Indigenous Health Scholarship
Central Queensland University, Qld
Scholarship Awarded 2019
Rotary Club of Mackay North
How will I contribute to improving Indigenous health as a qualified medical practitioner or health worker?
I have a number of goals for the next 5 – 10 years, however the first is to complete the Master of Clinical Chiropractic program in 2020. For six years prior to moving to Mackay, my family and I were living in the Kimberley region of WA. Four of those years I was police officer working in the remote Aboriginal town of Fitzroy Crossing and the remaining two years I was an automotive lecturer teaching mechanics at the Kununurra TAFE. In both roles I was heavily involved in the Aboriginal community and working with disengaged aboriginal youth. As a result, I have extensive knowledge and experience in working with Aboriginal people and dealing with contemporary issues and the social needs of Aboriginal people. A very obvious issue that I noticed while working in the Kimberley was the disparity in Aboriginal health. A desire I have had since witnessing the lack of health services in remote Indigenous communities, is to offer a mobile health service to these remote towns and communities as part of my scope of practice.
There is a large gap in Indigenous health and I believe a lot of the issues may be avoided through early intervention and education. If a person does not have health then they are not able to have a healthy mindset for them self and/or family. There is a large gap in Indigenous health and I believe a lot of the issues may be alleviated through early intervention and education and spreading the message at a grass roots level. I have a passion for education and inspiring people.

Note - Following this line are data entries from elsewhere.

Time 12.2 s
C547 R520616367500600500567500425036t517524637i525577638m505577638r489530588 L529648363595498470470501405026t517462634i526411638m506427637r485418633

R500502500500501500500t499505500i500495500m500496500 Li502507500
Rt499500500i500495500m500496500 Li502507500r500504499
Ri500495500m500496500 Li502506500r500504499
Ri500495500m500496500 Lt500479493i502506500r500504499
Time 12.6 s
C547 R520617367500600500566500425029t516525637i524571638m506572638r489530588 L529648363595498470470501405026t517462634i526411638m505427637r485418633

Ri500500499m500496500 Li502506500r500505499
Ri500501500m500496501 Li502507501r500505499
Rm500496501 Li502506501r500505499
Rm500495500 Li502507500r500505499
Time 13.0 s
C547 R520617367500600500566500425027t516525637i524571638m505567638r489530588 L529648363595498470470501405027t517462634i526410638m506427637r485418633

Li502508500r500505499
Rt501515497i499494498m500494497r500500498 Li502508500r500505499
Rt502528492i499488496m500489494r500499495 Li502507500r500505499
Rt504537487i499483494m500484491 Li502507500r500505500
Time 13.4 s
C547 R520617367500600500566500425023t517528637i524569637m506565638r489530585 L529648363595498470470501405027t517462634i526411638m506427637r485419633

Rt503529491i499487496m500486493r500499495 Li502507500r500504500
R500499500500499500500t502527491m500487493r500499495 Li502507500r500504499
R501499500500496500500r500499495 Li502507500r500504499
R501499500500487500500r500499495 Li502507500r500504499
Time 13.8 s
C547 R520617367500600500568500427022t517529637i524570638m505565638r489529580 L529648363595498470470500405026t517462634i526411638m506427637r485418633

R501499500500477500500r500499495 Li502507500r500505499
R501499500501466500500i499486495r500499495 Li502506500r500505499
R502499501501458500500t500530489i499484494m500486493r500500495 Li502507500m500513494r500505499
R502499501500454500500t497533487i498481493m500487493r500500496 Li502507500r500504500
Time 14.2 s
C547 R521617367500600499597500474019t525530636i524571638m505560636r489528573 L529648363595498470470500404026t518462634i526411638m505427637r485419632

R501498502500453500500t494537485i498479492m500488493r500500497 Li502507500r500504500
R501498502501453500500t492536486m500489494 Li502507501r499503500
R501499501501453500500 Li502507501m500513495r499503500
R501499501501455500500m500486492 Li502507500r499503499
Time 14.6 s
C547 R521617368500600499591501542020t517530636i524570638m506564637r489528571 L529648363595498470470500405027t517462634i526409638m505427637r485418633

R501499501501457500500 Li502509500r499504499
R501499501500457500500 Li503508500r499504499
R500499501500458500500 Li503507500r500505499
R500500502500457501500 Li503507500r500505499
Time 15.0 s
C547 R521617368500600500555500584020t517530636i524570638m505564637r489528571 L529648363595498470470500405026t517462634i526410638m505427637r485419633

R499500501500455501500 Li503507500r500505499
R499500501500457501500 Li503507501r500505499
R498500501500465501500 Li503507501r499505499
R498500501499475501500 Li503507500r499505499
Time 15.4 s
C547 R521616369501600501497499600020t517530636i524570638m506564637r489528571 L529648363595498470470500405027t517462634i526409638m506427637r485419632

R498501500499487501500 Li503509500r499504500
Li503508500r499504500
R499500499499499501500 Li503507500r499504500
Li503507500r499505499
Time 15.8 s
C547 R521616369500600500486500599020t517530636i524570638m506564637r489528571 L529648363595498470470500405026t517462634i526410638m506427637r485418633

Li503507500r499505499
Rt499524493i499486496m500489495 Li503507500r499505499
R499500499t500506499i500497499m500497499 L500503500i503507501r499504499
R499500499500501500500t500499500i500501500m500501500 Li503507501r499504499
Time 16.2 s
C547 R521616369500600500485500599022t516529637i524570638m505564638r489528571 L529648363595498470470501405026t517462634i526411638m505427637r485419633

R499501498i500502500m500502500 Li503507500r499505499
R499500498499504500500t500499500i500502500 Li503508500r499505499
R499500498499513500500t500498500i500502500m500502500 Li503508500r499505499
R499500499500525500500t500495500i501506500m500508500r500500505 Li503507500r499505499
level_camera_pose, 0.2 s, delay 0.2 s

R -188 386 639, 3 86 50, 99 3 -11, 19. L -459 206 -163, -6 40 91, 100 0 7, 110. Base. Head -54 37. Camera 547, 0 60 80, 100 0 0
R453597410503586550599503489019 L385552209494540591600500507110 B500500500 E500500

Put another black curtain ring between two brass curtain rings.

Another goal I have once I become a qualified chiropractor is to run seminars in schools across Australia and inspire Aboriginal youth to engage in tertiary study in allied health professions. Indigenous health professionals are hugely underrepresented in the health industry with numbers representing about 0.3% of the national healthcare workforce. I feel if we can get the younger generation involved in the health industry we could have a huge impact in Aboriginal health for future generations.
Current Progressive Report
My name is Brad Morgan and I am in my final year of study at Central Queensland University to become a chiropractor. To give some context to this qualification… the chiropractic qualification is made up of two parts – a 3 year Bachelor of Science (Chiropractic) and a 2 year Master’s Degree (course work) in Clinical Chiropractic. The 5th and final year is spent as a student intern treating real patients in the student clinic. The student clinic is set up to provide valuable experience to the students treating real conditions that patients present with, and also to offer lower cost health care to the general public.
The first term of 2019 has been very busy with university study, treating people in clinic and life in general (with 5 young children, life tends to get a bit crazy!). I have experienced a lot of growth in my development as a chiropractic student this term with treating patients. Treating real patients with actual dysfunction in their body is a daunting experience when treating for the first time. It is also very mentally demanding to try and recall information that we have been studying over the previous 4 years. I must say that I am becoming more comfortable now in the student clinic with just under 200 patient treatments completed for the year so far.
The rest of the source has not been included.